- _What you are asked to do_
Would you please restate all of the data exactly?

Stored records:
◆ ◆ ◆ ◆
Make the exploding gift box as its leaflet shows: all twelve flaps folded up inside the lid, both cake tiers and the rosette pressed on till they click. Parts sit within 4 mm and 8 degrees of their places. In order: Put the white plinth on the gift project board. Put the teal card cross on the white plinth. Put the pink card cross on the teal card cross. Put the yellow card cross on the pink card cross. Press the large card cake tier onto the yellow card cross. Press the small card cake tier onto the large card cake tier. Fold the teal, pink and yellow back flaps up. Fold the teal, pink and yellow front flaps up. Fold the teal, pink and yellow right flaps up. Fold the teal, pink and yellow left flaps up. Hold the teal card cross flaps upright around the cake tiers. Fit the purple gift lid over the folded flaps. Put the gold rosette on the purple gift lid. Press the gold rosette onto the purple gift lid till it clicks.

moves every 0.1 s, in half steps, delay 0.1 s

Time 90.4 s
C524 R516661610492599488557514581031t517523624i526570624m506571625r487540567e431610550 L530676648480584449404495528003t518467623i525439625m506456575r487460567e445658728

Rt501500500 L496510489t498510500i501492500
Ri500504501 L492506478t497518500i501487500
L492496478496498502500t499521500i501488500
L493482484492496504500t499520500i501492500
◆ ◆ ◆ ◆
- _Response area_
Make the exploding gift box as its leaflet shows: all twelve flaps folded up inside the lid, both cake tiers and the rosette pressed on till they click. Parts sit within 4 mm and 8 degrees of their places. In order: Put the white plinth on the gift project board. Put the teal card cross on the white plinth. Put the pink card cross on the teal card cross. Put the yellow card cross on the pink card cross. Press the large card cake tier onto the yellow card cross. Press the small card cake tier onto the large card cake tier. Fold the teal, pink and yellow back flaps up. Fold the teal, pink and yellow front flaps up. Fold the teal, pink and yellow right flaps up. Fold the teal, pink and yellow left flaps up. Hold the teal card cross flaps upright around the cake tiers. Fit the purple gift lid over the folded flaps. Put the gold rosette on the purple gift lid. Press the gold rosette onto the purple gift lid till it clicks.

moves every 0.1 s, in half steps, delay 0.1 s

Time 90.4 s
C524 R516661610492599488557514581031t517523624i526570624m506571625r487540567e431610550 L530676648480584449404495528003t518467623i525439625m506456575r487460567e445658728

Rt501500500 L496510489t498510500i501492500
Ri500504501 L492506478t497518500i501487500
L492496478496498502500t499521500i501488500
L493482484492496504500t499520500i501492500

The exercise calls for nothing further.